Philosopher D. C. Schindler argues that — because of the nature of the incarnation — when one rejects reality, one is rejecting God. Rejecting the real — failing to recognizing and honor what is really the case — also means the loss of any true “public” gathered around a common good. In the pre-modern world, “the public” was understood as the life of the community, but with modernity, the individual shifts from being a member of a community to being the center of gravity in and of himself. This means that the public sphere became merely the place for the gathering of individuals. Liberalism sought to make way for these individuals to function together without any orientation to an explicit common good. But, as Schindler argues, without a common good, public life collapses in upon itself.       

•     •     •

Kerry McCarthy

“The one thing I’m struck with most with Tallis in particular is his resilience. So many professional musicians in his situation quit music and did something else. They became teachers; they became clergy; they became theologians. A lot of them just died fairly young. But Tallis kept going and it’s almost a miraculous lifespan if you think about that.”

— Kerry McCarthy, author of Tallis (Oxford University Press, 2020)

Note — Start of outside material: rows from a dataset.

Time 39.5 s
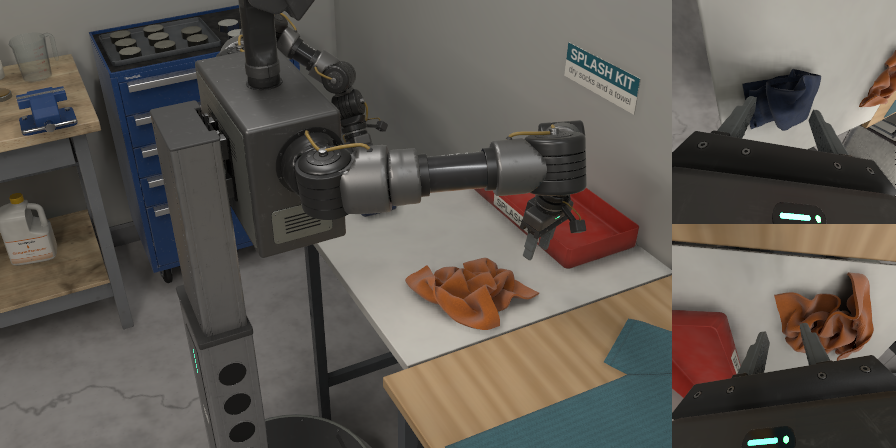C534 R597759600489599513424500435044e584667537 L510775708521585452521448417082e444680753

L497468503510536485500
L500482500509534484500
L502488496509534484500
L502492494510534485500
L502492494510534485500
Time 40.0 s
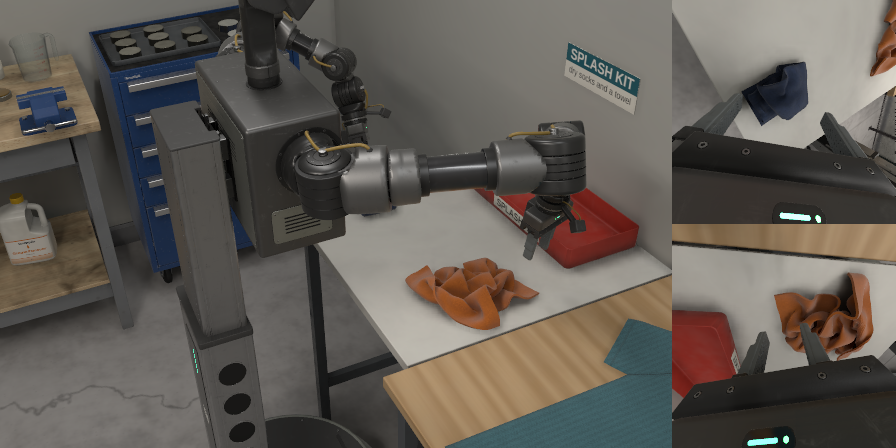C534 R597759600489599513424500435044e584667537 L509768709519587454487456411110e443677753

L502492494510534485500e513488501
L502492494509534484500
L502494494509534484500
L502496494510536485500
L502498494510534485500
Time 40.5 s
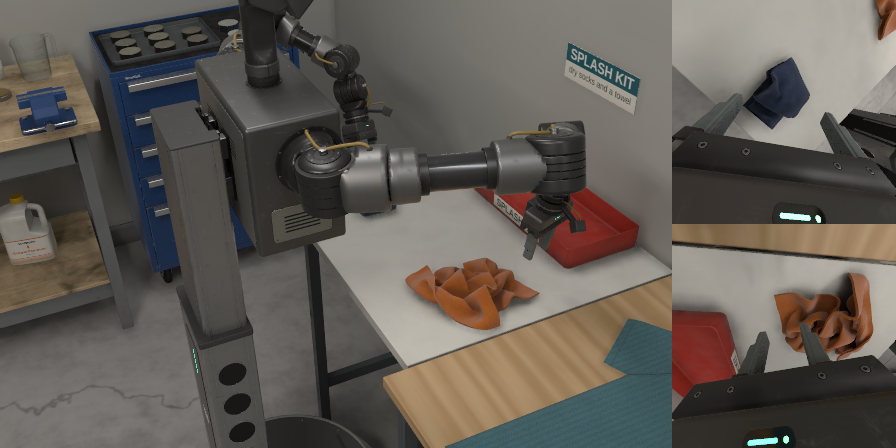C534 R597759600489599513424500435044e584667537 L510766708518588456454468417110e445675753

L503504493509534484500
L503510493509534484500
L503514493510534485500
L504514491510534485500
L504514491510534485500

Music historian Kerry McCarthy relates the shifting historical circumstances that surrounded the life of English Renaissance composer Thomas Tallis. While the documentary evidence we have is very slim (only about 35 to 40 documents), McCarthy shares that what emerges clearly is a picture of Tallis’s resilience over the span of his half-century long career. Riding the tumultuous tides of political and musical changes in those years, Tallis constantly had to reinvent his musical style. And, McCarthy conveys, these layers of tumult, stylistic changes, and foreign emphases led to the music which still captivates and surprises us today.